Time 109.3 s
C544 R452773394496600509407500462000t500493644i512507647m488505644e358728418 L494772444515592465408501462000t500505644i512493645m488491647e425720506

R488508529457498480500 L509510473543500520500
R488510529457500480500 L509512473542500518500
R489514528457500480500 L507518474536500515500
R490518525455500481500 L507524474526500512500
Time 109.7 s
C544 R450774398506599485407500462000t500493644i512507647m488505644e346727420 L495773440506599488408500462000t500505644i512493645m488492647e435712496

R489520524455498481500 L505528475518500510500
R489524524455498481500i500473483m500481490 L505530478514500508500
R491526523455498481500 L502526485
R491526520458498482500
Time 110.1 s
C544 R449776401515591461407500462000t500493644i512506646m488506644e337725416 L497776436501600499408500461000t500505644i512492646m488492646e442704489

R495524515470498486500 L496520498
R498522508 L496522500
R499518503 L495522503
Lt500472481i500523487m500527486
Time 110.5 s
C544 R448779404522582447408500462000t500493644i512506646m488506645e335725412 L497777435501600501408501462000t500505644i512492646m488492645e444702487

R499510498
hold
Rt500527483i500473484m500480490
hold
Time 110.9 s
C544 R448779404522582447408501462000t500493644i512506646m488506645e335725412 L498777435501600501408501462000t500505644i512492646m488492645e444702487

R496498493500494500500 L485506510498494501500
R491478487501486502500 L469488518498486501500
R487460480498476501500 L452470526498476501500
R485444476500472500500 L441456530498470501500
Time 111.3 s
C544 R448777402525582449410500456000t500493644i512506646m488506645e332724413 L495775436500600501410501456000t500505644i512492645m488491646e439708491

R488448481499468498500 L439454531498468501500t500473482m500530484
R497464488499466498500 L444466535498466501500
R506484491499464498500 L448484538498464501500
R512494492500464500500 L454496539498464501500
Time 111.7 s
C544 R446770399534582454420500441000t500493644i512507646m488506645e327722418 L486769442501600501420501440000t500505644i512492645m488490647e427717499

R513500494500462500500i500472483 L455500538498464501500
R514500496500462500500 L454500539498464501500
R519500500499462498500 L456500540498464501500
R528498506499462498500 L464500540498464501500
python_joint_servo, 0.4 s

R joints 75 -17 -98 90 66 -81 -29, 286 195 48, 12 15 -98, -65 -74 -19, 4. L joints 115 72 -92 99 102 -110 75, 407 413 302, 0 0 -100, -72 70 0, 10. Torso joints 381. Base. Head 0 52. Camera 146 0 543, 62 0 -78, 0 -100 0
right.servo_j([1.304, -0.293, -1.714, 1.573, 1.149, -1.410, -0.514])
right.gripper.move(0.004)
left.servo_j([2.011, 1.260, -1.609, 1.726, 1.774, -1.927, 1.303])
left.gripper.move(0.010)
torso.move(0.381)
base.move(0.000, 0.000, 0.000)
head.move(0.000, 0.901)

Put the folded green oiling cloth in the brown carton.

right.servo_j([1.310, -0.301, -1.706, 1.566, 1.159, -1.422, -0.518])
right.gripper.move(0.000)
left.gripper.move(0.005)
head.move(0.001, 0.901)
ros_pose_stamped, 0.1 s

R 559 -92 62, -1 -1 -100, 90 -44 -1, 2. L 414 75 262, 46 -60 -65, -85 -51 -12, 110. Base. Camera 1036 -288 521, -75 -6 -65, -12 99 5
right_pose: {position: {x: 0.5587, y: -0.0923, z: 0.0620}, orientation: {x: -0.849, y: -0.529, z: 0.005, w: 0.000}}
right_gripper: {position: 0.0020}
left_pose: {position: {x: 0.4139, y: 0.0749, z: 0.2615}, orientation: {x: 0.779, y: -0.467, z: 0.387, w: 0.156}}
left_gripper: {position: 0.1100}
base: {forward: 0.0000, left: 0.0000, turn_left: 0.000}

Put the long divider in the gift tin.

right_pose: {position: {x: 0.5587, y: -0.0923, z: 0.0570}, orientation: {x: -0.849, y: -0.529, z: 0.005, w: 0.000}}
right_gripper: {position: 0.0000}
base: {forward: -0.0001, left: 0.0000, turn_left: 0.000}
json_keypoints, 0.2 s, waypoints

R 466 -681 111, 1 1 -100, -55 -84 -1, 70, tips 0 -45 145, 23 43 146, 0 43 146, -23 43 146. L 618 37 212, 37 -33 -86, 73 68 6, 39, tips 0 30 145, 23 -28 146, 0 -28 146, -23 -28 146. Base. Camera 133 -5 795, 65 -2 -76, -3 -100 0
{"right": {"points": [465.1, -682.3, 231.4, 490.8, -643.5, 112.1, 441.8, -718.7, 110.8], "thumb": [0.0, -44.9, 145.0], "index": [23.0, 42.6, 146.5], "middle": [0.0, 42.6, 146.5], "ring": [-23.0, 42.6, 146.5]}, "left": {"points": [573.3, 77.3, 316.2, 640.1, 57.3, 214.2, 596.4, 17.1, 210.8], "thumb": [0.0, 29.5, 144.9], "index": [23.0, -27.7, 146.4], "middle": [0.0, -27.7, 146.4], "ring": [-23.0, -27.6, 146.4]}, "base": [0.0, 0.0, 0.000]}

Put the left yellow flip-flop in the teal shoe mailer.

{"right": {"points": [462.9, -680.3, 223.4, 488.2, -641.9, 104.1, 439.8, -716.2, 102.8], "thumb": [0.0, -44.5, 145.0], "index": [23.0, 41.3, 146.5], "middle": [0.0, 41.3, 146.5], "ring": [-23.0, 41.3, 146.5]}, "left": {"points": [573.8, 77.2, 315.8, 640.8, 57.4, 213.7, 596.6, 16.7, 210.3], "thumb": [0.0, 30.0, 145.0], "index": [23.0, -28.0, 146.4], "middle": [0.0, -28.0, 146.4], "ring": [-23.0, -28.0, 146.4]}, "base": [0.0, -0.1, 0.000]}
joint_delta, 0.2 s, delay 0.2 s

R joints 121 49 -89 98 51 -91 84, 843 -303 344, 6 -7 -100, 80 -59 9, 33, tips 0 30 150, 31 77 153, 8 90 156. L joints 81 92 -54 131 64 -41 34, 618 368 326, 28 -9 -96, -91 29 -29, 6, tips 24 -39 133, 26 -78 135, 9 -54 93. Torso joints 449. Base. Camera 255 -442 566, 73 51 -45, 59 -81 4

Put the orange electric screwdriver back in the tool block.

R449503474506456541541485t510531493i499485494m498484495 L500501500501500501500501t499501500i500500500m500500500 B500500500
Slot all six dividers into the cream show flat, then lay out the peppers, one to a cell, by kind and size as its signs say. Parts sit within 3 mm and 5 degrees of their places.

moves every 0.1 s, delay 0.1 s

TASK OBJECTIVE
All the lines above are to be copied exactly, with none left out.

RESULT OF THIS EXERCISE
Time 109.3 s
C544 R452773394496600509407500462000t500493644i512507647m488505644e358728418 L494772444515592465408501462000t500505644i512493645m488491647e425720506

R488508529457498480500 L509510473543500520500
R488510529457500480500 L509512473542500518500
R489514528457500480500 L507518474536500515500
R490518525455500481500 L507524474526500512500
Time 109.7 s
C544 R450774398506599485407500462000t500493644i512507647m488505644e346727420 L495773440506599488408500462000t500505644i512493645m488492647e435712496

R489520524455498481500 L505528475518500510500
R489524524455498481500i500473483m500481490 L505530478514500508500
R491526523455498481500 L502526485
R491526520458498482500
Time 110.1 s
C544 R449776401515591461407500462000t500493644i512506646m488506644e337725416 L497776436501600499408500461000t500505644i512492646m488492646e442704489

R495524515470498486500 L496520498
R498522508 L496522500
R499518503 L495522503
Lt500472481i500523487m500527486
Time 110.5 s
C544 R448779404522582447408500462000t500493644i512506646m488506645e335725412 L497777435501600501408501462000t500505644i512492646m488492645e444702487

R499510498
hold
Rt500527483i500473484m500480490
hold
Time 110.9 s
C544 R448779404522582447408501462000t500493644i512506646m488506645e335725412 L498777435501600501408501462000t500505644i512492646m488492645e444702487

R496498493500494500500 L485506510498494501500
R491478487501486502500 L469488518498486501500
R487460480498476501500 L452470526498476501500
R485444476500472500500 L441456530498470501500
Time 111.3 s
C544 R448777402525582449410500456000t500493644i512506646m488506645e332724413 L495775436500600501410501456000t500505644i512492645m488491646e439708491

R488448481499468498500 L439454531498468501500t500473482m500530484
R497464488499466498500 L444466535498466501500
R506484491499464498500 L448484538498464501500
R512494492500464500500 L454496539498464501500
Time 111.7 s
C544 R446770399534582454420500441000t500493644i512507646m488506645e327722418 L486769442501600501420501440000t500505644i512492645m488490647e427717499

R513500494500462500500i500472483 L455500538498464501500
R514500496500462500500 L454500539498464501500
R519500500499462498500 L456500540498464501500
R528498506499462498500 L464500540498464501500
python_joint_servo, 0.4 s

R joints 75 -17 -98 90 66 -81 -29, 286 195 48, 12 15 -98, -65 -74 -19, 4. L joints 115 72 -92 99 102 -110 75, 407 413 302, 0 0 -100, -72 70 0, 10. Torso joints 381. Base. Head 0 52. Camera 146 0 543, 62 0 -78, 0 -100 0
right.servo_j([1.304, -0.293, -1.714, 1.573, 1.149, -1.410, -0.514])
right.gripper.move(0.004)
left.servo_j([2.011, 1.260, -1.609, 1.726, 1.774, -1.927, 1.303])
left.gripper.move(0.010)
torso.move(0.381)
base.move(0.000, 0.000, 0.000)
head.move(0.000, 0.901)

Put the folded green oiling cloth in the brown carton.

right.servo_j([1.310, -0.301, -1.706, 1.566, 1.159, -1.422, -0.518])
right.gripper.move(0.000)
left.gripper.move(0.005)
head.move(0.001, 0.901)
ros_pose_stamped, 0.1 s

R 559 -92 62, -1 -1 -100, 90 -44 -1, 2. L 414 75 262, 46 -60 -65, -85 -51 -12, 110. Base. Camera 1036 -288 521, -75 -6 -65, -12 99 5
right_pose: {position: {x: 0.5587, y: -0.0923, z: 0.0620}, orientation: {x: -0.849, y: -0.529, z: 0.005, w: 0.000}}
right_gripper: {position: 0.0020}
left_pose: {position: {x: 0.4139, y: 0.0749, z: 0.2615}, orientation: {x: 0.779, y: -0.467, z: 0.387, w: 0.156}}
left_gripper: {position: 0.1100}
base: {forward: 0.0000, left: 0.0000, turn_left: 0.000}

Put the long divider in the gift tin.

right_pose: {position: {x: 0.5587, y: -0.0923, z: 0.0570}, orientation: {x: -0.849, y: -0.529, z: 0.005, w: 0.000}}
right_gripper: {position: 0.0000}
base: {forward: -0.0001, left: 0.0000, turn_left: 0.000}
json_keypoints, 0.2 s, waypoints

R 466 -681 111, 1 1 -100, -55 -84 -1, 70, tips 0 -45 145, 23 43 146, 0 43 146, -23 43 146. L 618 37 212, 37 -33 -86, 73 68 6, 39, tips 0 30 145, 23 -28 146, 0 -28 146, -23 -28 146. Base. Camera 133 -5 795, 65 -2 -76, -3 -100 0
{"right": {"points": [465.1, -682.3, 231.4, 490.8, -643.5, 112.1, 441.8, -718.7, 110.8], "thumb": [0.0, -44.9, 145.0], "index": [23.0, 42.6, 146.5], "middle": [0.0, 42.6, 146.5], "ring": [-23.0, 42.6, 146.5]}, "left": {"points": [573.3, 77.3, 316.2, 640.1, 57.3, 214.2, 596.4, 17.1, 210.8], "thumb": [0.0, 29.5, 144.9], "index": [23.0, -27.7, 146.4], "middle": [0.0, -27.7, 146.4], "ring": [-23.0, -27.6, 146.4]}, "base": [0.0, 0.0, 0.000]}

Put the left yellow flip-flop in the teal shoe mailer.

{"right": {"points": [462.9, -680.3, 223.4, 488.2, -641.9, 104.1, 439.8, -716.2, 102.8], "thumb": [0.0, -44.5, 145.0], "index": [23.0, 41.3, 146.5], "middle": [0.0, 41.3, 146.5], "ring": [-23.0, 41.3, 146.5]}, "left": {"points": [573.8, 77.2, 315.8, 640.8, 57.4, 213.7, 596.6, 16.7, 210.3], "thumb": [0.0, 30.0, 145.0], "index": [23.0, -28.0, 146.4], "middle": [0.0, -28.0, 146.4], "ring": [-23.0, -28.0, 146.4]}, "base": [0.0, -0.1, 0.000]}
joint_delta, 0.2 s, delay 0.2 s

R joints 121 49 -89 98 51 -91 84, 843 -303 344, 6 -7 -100, 80 -59 9, 33, tips 0 30 150, 31 77 153, 8 90 156. L joints 81 92 -54 131 64 -41 34, 618 368 326, 28 -9 -96, -91 29 -29, 6, tips 24 -39 133, 26 -78 135, 9 -54 93. Torso joints 449. Base. Camera 255 -442 566, 73 51 -45, 59 -81 4

Put the orange electric screwdriver back in the tool block.

R449503474506456541541485t510531493i499485494m498484495 L500501500501500501500501t499501500i500500500m500500500 B500500500
Slot all six dividers into the cream show flat, then lay out the peppers, one to a cell, by kind and size as its signs say. Parts sit within 3 mm and 5 degrees of their places.

moves every 0.1 s, delay 0.1 s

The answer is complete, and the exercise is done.